Estas novas revelações da investigação designada como «SwissLeaks» foram divulgadas esta terça-feira pelos media’suíços.

Documentos fornecidos pelo informático e ex-trabalhador do HSBC Hervé Falciani, que esteve na origem das revelações de um vasto escândalo de evasão fiscal organizada na filial helvética do HSBC, mostram que entre 2004 e 2005 ocorreram pelo menos 1.645 reuniões no estrangeiro, em 25 países, com clientes da instituição bancária, escreveram hoje os jornais suíços Tages Anzeiger e Le Temps.

Estas reuniões decorreram principalmente em hotéis de luxo ou em restaurantes gourmet.

Quando se tratavam de visitas de simples cortesia, estas visitas eram legais.

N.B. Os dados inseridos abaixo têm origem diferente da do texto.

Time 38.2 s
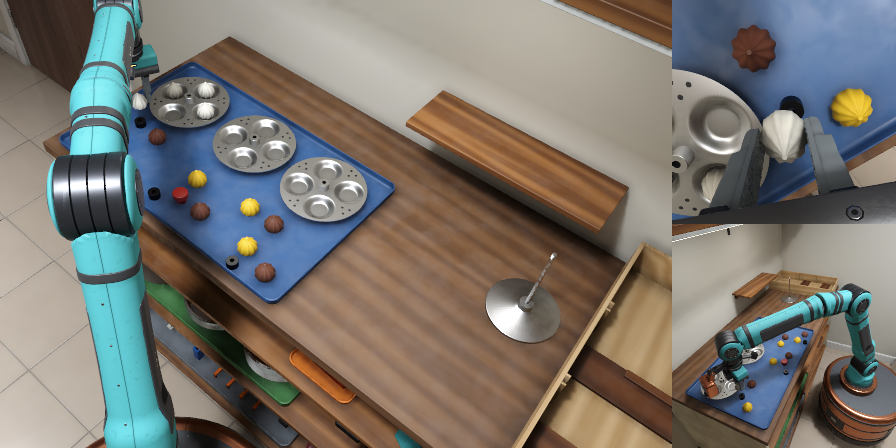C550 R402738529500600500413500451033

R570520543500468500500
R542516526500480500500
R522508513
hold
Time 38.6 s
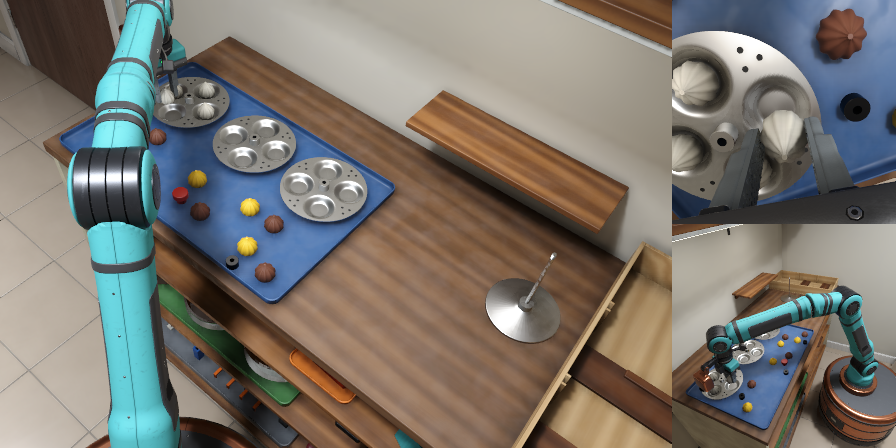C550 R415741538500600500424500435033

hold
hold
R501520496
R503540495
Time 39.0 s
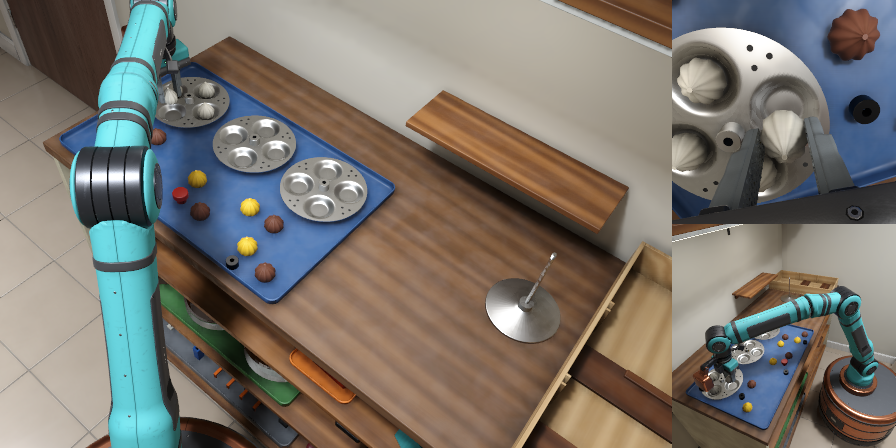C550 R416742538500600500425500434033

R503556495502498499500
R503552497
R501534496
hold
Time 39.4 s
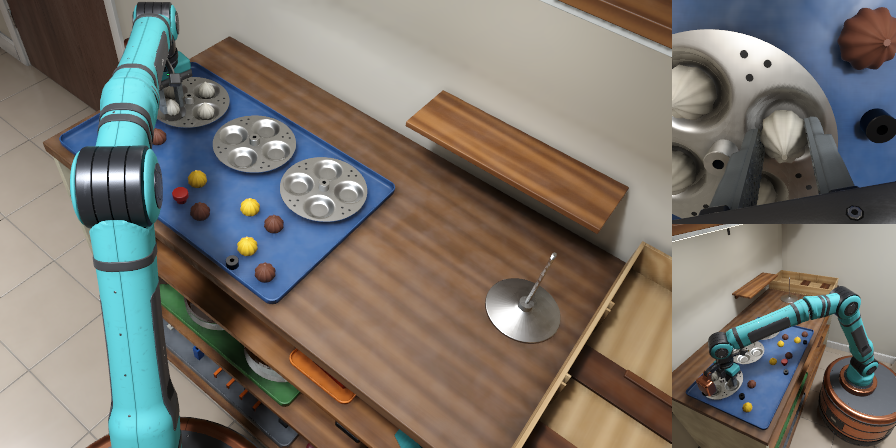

Mas, quando o representante da instituição bancária aproveitava a oportunidade para fazer operações financeiras, como a recuperação de novos fundos e ajuda para fugir aos impostos, estas deslocações já eram consideradas como ilegais.

Cinco dos 25 países mencionados – Estados Unidos, França, Argentina, Espanha e Bélgica -, já iniciaram processos judiciais contra a filial suíça do HSBC.

Estes representantes eram designados como «relations managers».

Segundo informações da investigação, citadas pelos jornais helvéticos, um reformado, natural da Turquia, encontrou-se em Paris em janeiro de 2005 com um dos «relations managers» da sucursal suíça do HSBC.

Os apontamentos do representante indicavam que o cliente desejava falar sobre o encerramento de duas contas que possuía em outros dois bancos e discutir a respetiva transferência para a filial suíça do HSBC.

No domingo passado, o Consórcio Internacional de Jornalistas de Investigação revelou este novo escândalo envolvendo o segredo bancário suíço.

Segundo os dados divulgados, 611 dos clientes envolvidos estão associados, de alguma forma, a Portugal. Mais de 200 têm passaporte ou nacionalidade portuguesa.

Portugal surge em 45.º lugar na lista de mais de 200 países que constam da informação divulgada, com um total de 969 milhões de dólares (855,8 milhões de euros) depositados no HSBC, distribuídos por 778 contas bancárias.